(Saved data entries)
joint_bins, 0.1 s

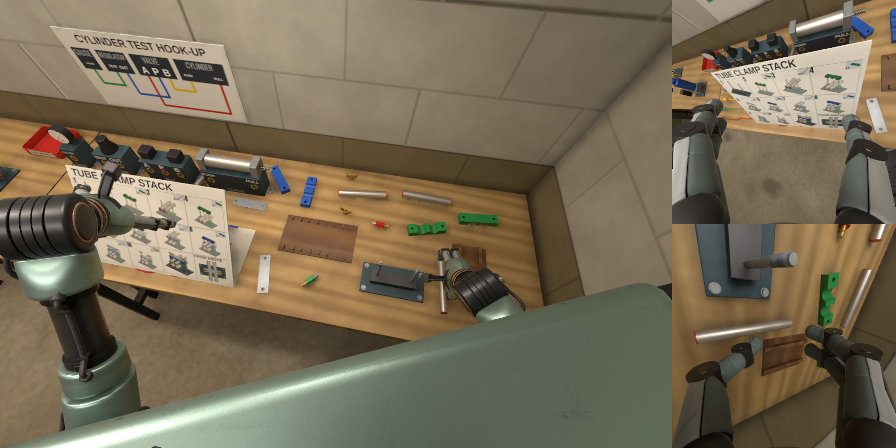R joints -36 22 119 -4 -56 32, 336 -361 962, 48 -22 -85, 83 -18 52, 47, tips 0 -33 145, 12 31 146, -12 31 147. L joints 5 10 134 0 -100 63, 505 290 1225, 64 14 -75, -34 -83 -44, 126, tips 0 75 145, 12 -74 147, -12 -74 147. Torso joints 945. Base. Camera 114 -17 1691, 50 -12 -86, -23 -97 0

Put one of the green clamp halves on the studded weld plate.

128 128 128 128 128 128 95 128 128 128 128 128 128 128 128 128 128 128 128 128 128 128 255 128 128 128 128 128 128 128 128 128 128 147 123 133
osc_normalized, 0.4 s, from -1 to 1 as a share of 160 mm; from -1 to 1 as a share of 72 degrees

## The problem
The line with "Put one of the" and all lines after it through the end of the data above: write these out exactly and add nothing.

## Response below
Put one of the green clamp halves on the studded weld plate.

128 128 128 128 128 128 95 128 128 128 128 128 128 128 128 128 128 128 128 128 128 128 255 128 128 128 128 128 128 128 128 128 128 147 123 133
osc_normalized, 0.4 s, from -1 to 1 as a share of 160 mm; from -1 to 1 as a share of 72 degrees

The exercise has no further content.